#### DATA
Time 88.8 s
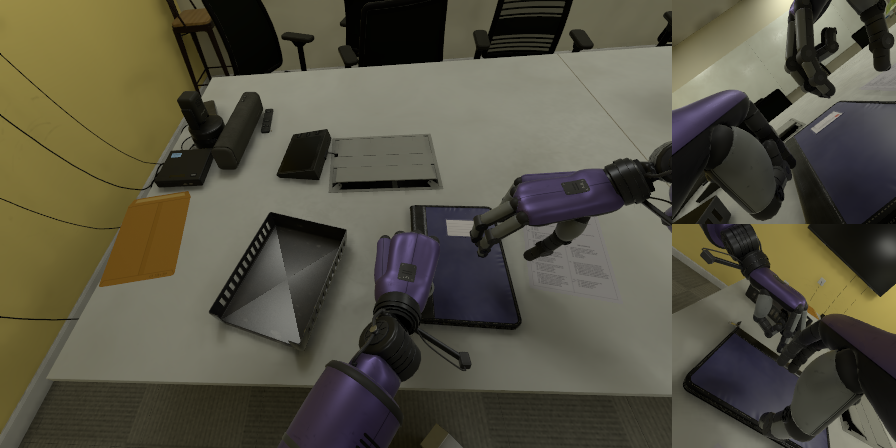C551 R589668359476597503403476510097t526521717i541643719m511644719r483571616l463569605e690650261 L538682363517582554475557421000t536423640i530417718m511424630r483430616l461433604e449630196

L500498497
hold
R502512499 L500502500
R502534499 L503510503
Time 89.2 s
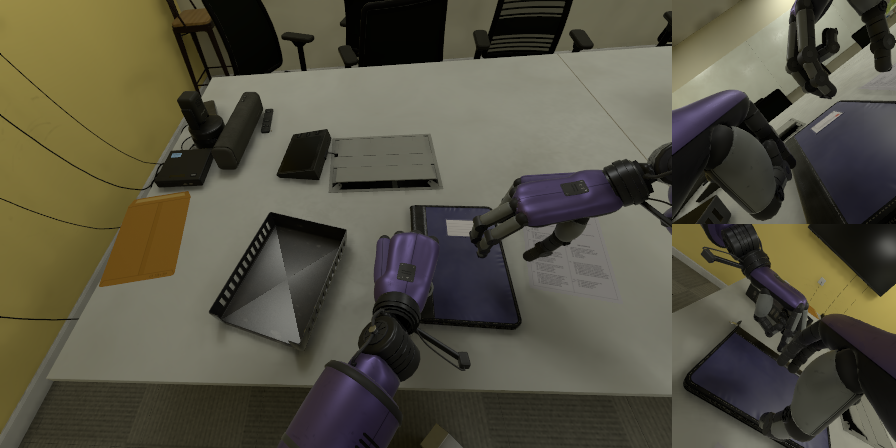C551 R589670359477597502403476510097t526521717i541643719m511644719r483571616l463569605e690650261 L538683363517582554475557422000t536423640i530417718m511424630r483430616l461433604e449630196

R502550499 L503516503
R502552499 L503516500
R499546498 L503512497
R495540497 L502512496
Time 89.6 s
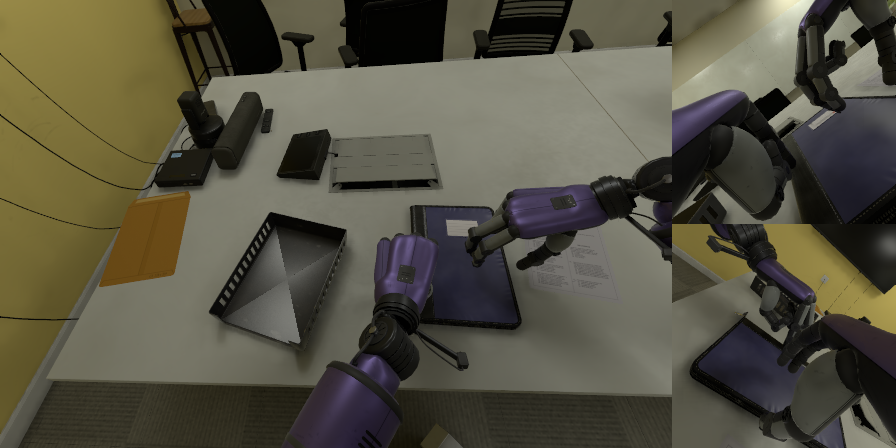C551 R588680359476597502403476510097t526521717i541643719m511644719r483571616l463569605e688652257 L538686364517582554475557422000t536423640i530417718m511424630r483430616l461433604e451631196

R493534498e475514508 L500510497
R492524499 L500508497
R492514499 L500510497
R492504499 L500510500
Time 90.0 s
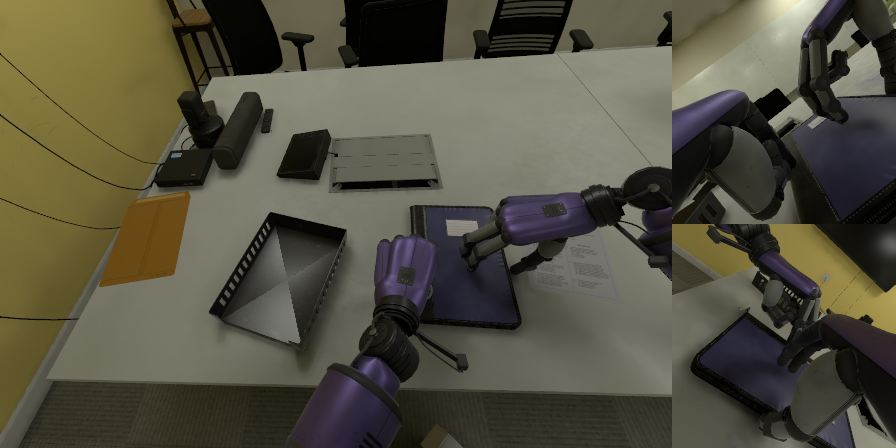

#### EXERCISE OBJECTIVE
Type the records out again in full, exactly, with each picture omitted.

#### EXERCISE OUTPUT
Time 88.8 s
C551 R589668359476597503403476510097t526521717i541643719m511644719r483571616l463569605e690650261 L538682363517582554475557421000t536423640i530417718m511424630r483430616l461433604e449630196

L500498497
hold
R502512499 L500502500
R502534499 L503510503
Time 89.2 s
C551 R589670359477597502403476510097t526521717i541643719m511644719r483571616l463569605e690650261 L538683363517582554475557422000t536423640i530417718m511424630r483430616l461433604e449630196

R502550499 L503516503
R502552499 L503516500
R499546498 L503512497
R495540497 L502512496
Time 89.6 s
C551 R588680359476597502403476510097t526521717i541643719m511644719r483571616l463569605e688652257 L538686364517582554475557422000t536423640i530417718m511424630r483430616l461433604e451631196

R493534498e475514508 L500510497
R492524499 L500508497
R492514499 L500510497
R492504499 L500510500
Time 90.0 s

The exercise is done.